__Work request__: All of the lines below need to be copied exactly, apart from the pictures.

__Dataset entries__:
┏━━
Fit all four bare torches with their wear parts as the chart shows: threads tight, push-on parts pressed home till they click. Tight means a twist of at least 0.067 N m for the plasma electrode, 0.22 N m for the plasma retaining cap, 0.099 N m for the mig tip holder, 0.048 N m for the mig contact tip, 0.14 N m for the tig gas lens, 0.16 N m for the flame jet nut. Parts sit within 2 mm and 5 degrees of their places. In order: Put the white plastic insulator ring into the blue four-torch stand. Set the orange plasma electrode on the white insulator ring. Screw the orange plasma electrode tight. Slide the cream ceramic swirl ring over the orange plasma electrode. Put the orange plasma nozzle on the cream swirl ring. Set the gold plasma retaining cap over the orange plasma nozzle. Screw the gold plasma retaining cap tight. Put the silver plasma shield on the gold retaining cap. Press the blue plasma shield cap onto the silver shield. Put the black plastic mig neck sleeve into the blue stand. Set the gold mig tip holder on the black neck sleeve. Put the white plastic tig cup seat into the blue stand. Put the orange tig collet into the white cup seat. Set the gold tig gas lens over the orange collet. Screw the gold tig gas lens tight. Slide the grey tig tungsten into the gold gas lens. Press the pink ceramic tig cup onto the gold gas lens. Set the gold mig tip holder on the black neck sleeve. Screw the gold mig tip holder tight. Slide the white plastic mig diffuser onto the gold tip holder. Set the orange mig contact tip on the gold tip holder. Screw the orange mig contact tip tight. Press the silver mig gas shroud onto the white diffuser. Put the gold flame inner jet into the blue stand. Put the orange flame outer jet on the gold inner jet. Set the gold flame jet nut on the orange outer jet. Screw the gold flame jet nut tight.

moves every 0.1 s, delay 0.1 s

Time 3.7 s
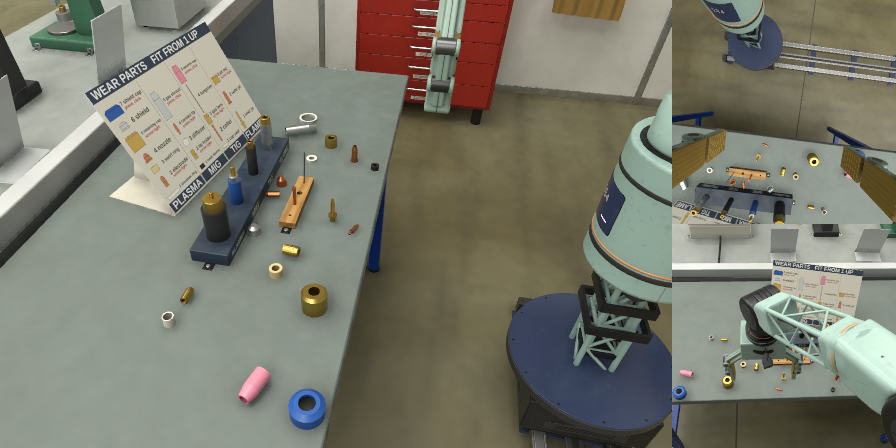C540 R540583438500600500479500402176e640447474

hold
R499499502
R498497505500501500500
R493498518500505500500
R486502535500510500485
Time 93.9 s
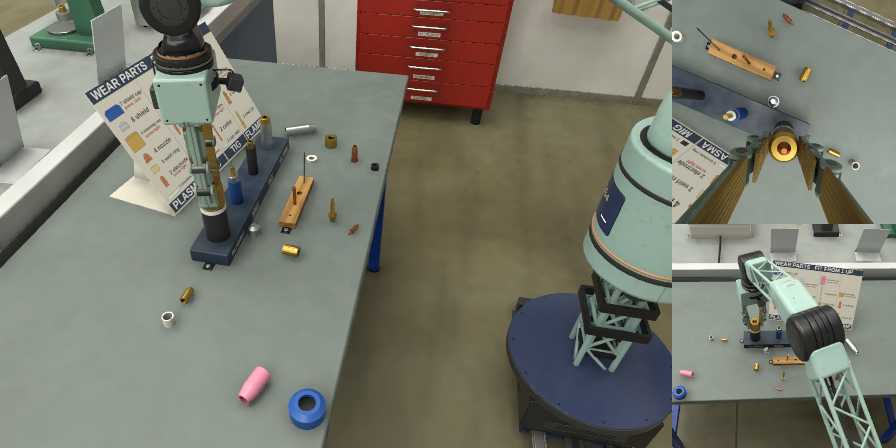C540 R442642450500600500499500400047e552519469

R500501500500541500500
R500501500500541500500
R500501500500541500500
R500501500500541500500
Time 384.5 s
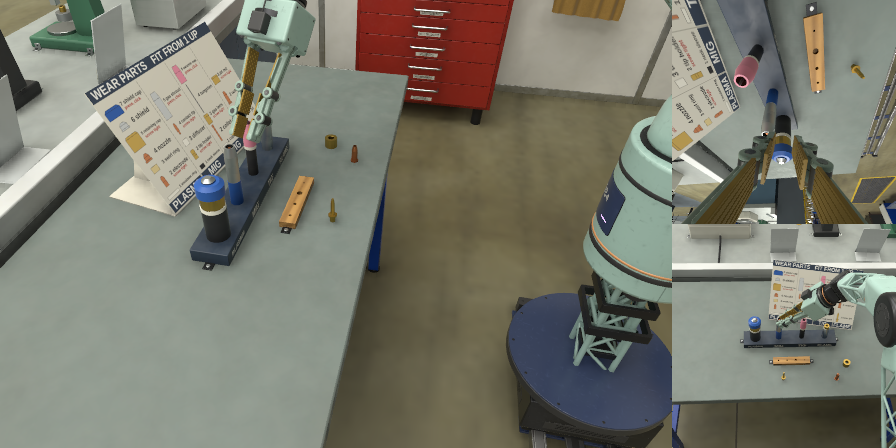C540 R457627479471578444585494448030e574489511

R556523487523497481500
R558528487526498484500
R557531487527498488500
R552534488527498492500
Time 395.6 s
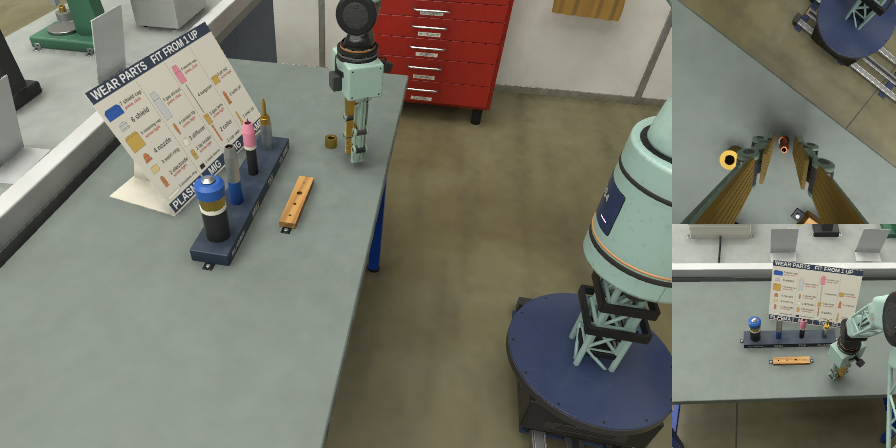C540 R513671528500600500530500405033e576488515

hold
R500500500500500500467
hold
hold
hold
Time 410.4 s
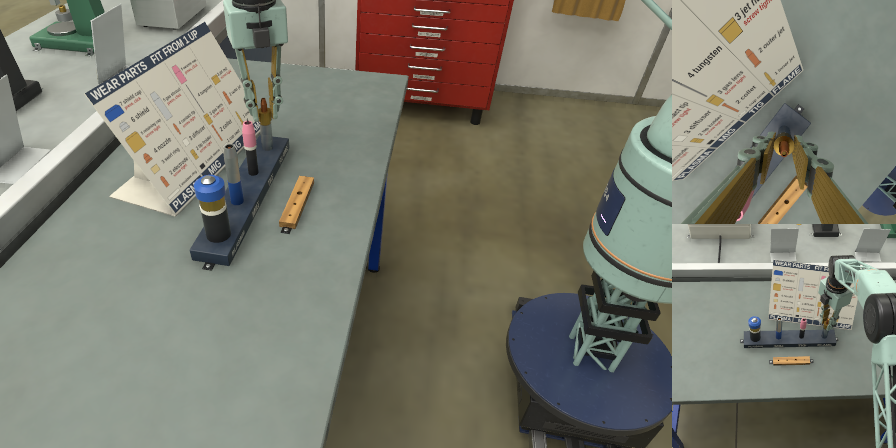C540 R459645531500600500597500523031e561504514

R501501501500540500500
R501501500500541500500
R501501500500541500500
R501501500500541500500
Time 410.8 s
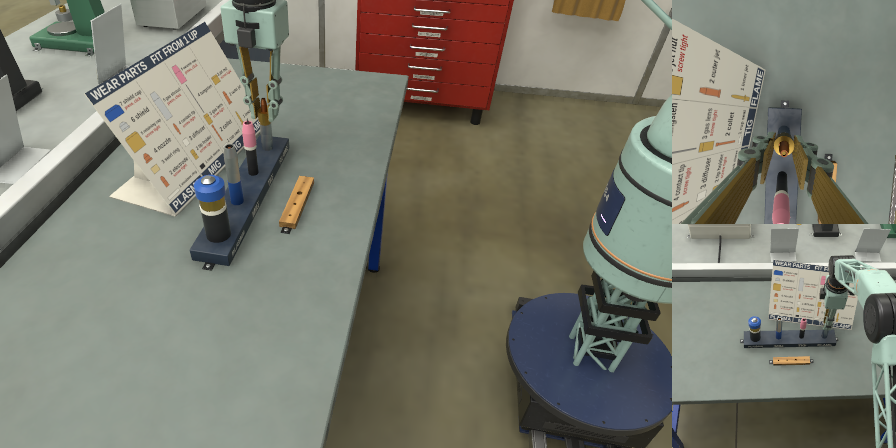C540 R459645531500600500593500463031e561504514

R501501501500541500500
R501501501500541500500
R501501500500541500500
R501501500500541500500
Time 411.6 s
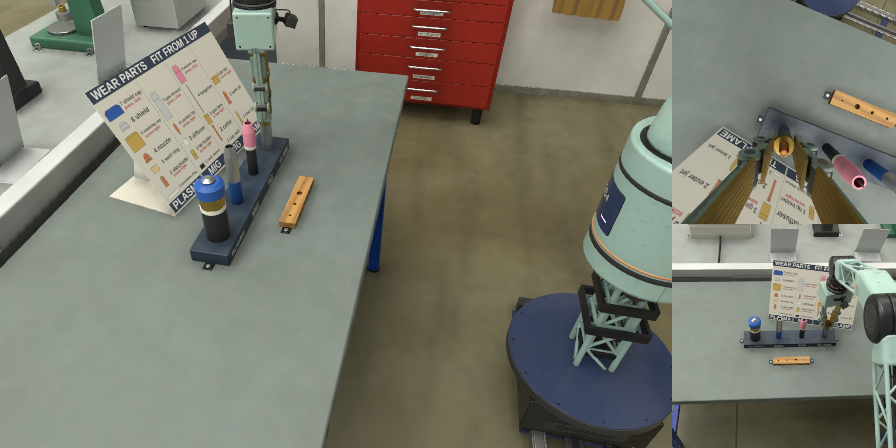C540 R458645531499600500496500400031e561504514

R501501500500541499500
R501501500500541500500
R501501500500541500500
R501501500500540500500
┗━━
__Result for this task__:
Fit all four bare torches with their wear parts as the chart shows: threads tight, push-on parts pressed home till they click. Tight means a twist of at least 0.067 N m for the plasma electrode, 0.22 N m for the plasma retaining cap, 0.099 N m for the mig tip holder, 0.048 N m for the mig contact tip, 0.14 N m for the tig gas lens, 0.16 N m for the flame jet nut. Parts sit within 2 mm and 5 degrees of their places. In order: Put the white plastic insulator ring into the blue four-torch stand. Set the orange plasma electrode on the white insulator ring. Screw the orange plasma electrode tight. Slide the cream ceramic swirl ring over the orange plasma electrode. Put the orange plasma nozzle on the cream swirl ring. Set the gold plasma retaining cap over the orange plasma nozzle. Screw the gold plasma retaining cap tight. Put the silver plasma shield on the gold retaining cap. Press the blue plasma shield cap onto the silver shield. Put the black plastic mig neck sleeve into the blue stand. Set the gold mig tip holder on the black neck sleeve. Put the white plastic tig cup seat into the blue stand. Put the orange tig collet into the white cup seat. Set the gold tig gas lens over the orange collet. Screw the gold tig gas lens tight. Slide the grey tig tungsten into the gold gas lens. Press the pink ceramic tig cup onto the gold gas lens. Set the gold mig tip holder on the black neck sleeve. Screw the gold mig tip holder tight. Slide the white plastic mig diffuser onto the gold tip holder. Set the orange mig contact tip on the gold tip holder. Screw the orange mig contact tip tight. Press the silver mig gas shroud onto the white diffuser. Put the gold flame inner jet into the blue stand. Put the orange flame outer jet on the gold inner jet. Set the gold flame jet nut on the orange outer jet. Screw the gold flame jet nut tight.

moves every 0.1 s, delay 0.1 s

Time 3.7 s
C540 R540583438500600500479500402176e640447474

hold
R499499502
R498497505500501500500
R493498518500505500500
R486502535500510500485
Time 93.9 s
C540 R442642450500600500499500400047e552519469

R500501500500541500500
R500501500500541500500
R500501500500541500500
R500501500500541500500
Time 384.5 s
C540 R457627479471578444585494448030e574489511

R556523487523497481500
R558528487526498484500
R557531487527498488500
R552534488527498492500
Time 395.6 s
C540 R513671528500600500530500405033e576488515

hold
R500500500500500500467
hold
hold
hold
Time 410.4 s
C540 R459645531500600500597500523031e561504514

R501501501500540500500
R501501500500541500500
R501501500500541500500
R501501500500541500500
Time 410.8 s
C540 R459645531500600500593500463031e561504514

R501501501500541500500
R501501501500541500500
R501501500500541500500
R501501500500541500500
Time 411.6 s
C540 R458645531499600500496500400031e561504514

R501501500500541499500
R501501500500541500500
R501501500500541500500
R501501500500540500500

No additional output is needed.